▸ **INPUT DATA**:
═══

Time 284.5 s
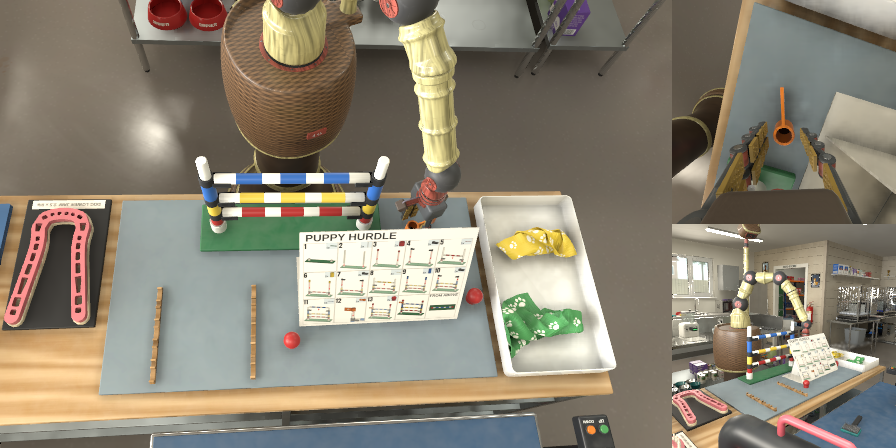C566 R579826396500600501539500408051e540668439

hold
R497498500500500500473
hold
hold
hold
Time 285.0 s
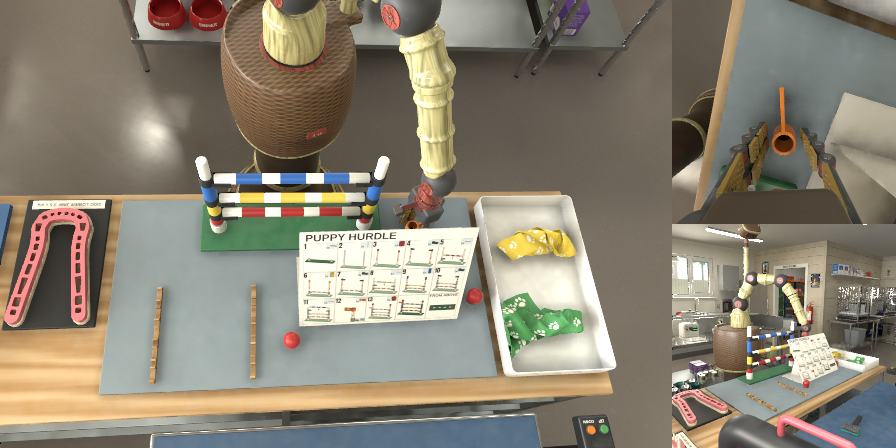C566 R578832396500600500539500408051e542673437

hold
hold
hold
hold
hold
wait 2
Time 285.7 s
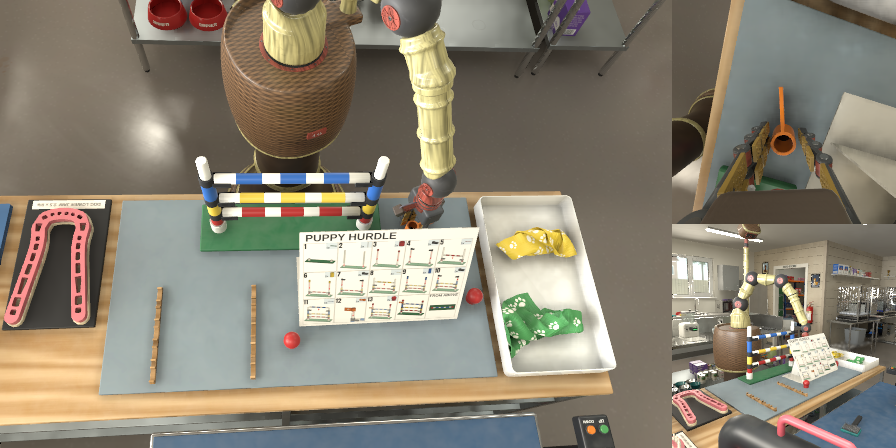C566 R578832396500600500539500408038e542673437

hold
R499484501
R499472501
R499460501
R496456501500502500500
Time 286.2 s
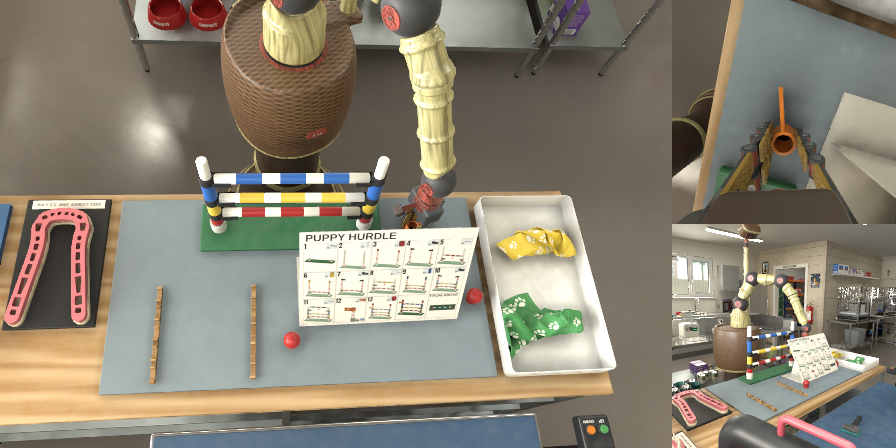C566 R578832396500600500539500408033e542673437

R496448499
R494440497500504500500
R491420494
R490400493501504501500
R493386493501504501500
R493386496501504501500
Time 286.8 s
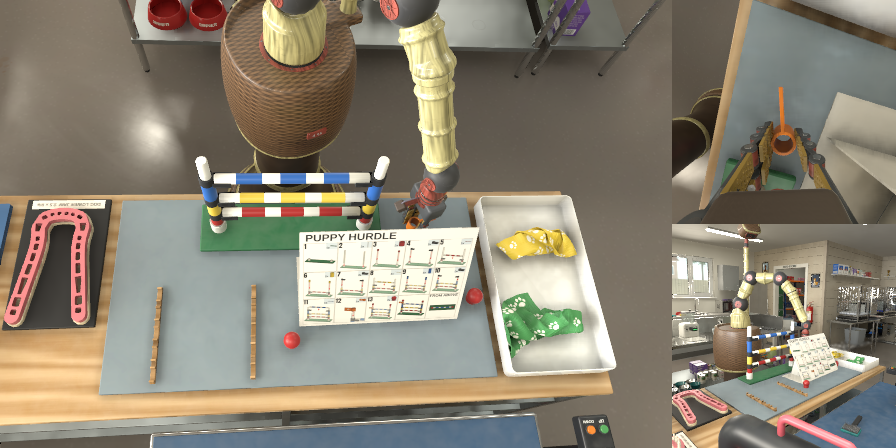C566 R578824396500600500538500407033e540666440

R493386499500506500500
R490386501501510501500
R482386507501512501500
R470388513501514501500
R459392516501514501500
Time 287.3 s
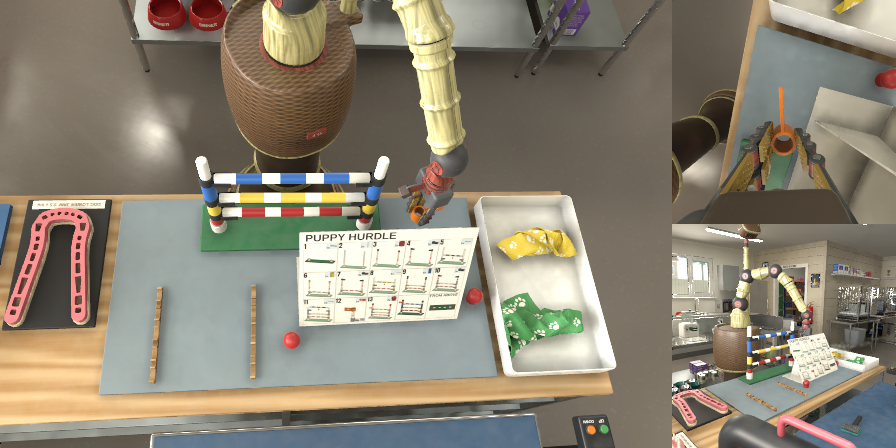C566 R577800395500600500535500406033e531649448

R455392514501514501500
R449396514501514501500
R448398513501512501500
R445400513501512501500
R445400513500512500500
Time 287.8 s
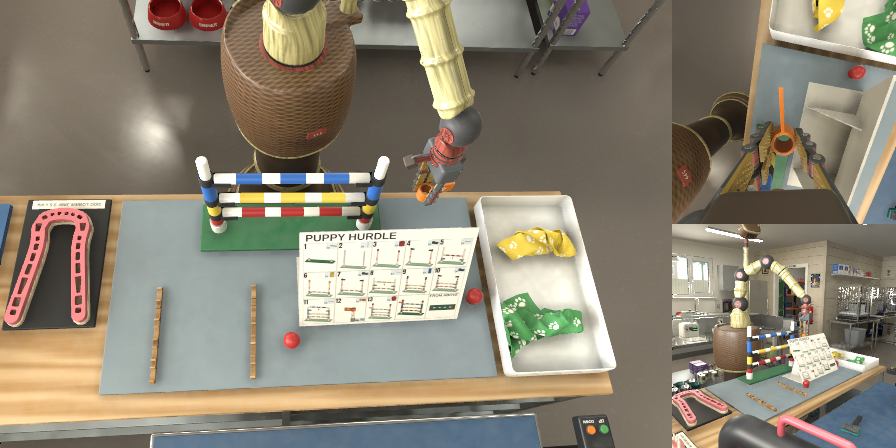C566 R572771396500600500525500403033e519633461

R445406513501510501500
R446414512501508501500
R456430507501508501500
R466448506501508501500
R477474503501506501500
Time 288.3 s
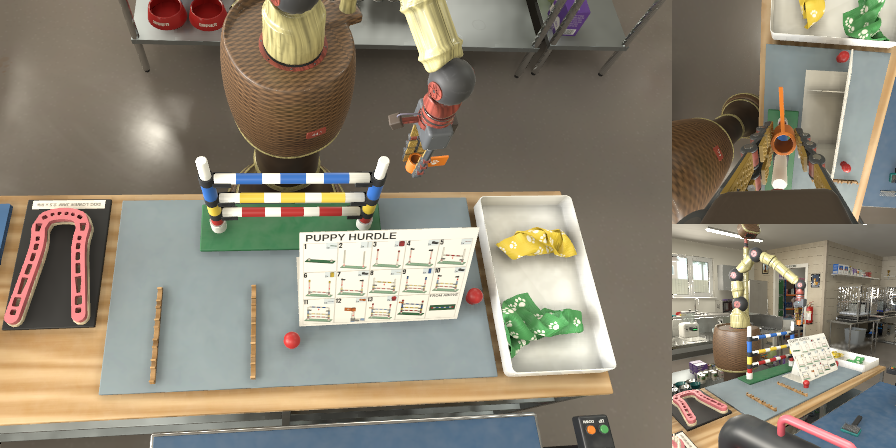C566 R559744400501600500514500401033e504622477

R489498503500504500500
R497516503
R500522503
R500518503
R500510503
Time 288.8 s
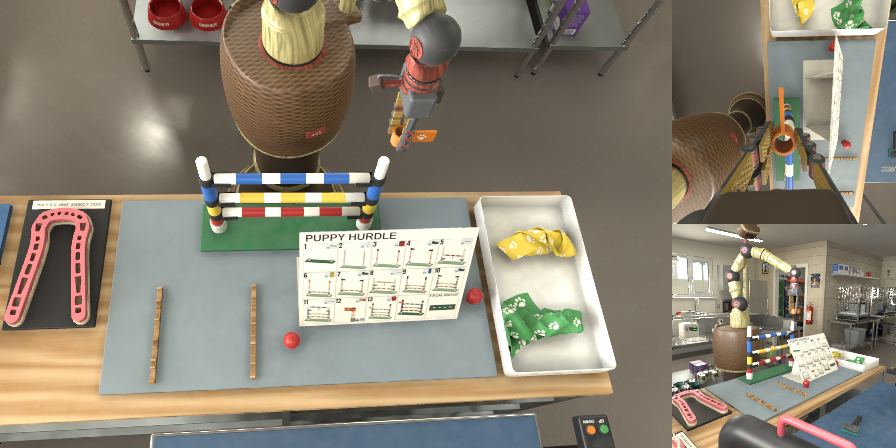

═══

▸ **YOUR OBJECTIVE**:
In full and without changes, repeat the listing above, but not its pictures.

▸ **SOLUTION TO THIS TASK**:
Time 284.5 s
C566 R579826396500600501539500408051e540668439

hold
R497498500500500500473
hold
hold
hold
Time 285.0 s
C566 R578832396500600500539500408051e542673437

hold
hold
hold
hold
hold
wait 2
Time 285.7 s
C566 R578832396500600500539500408038e542673437

hold
R499484501
R499472501
R499460501
R496456501500502500500
Time 286.2 s
C566 R578832396500600500539500408033e542673437

R496448499
R494440497500504500500
R491420494
R490400493501504501500
R493386493501504501500
R493386496501504501500
Time 286.8 s
C566 R578824396500600500538500407033e540666440

R493386499500506500500
R490386501501510501500
R482386507501512501500
R470388513501514501500
R459392516501514501500
Time 287.3 s
C566 R577800395500600500535500406033e531649448

R455392514501514501500
R449396514501514501500
R448398513501512501500
R445400513501512501500
R445400513500512500500
Time 287.8 s
C566 R572771396500600500525500403033e519633461

R445406513501510501500
R446414512501508501500
R456430507501508501500
R466448506501508501500
R477474503501506501500
Time 288.3 s
C566 R559744400501600500514500401033e504622477

R489498503500504500500
R497516503
R500522503
R500518503
R500510503
Time 288.8 s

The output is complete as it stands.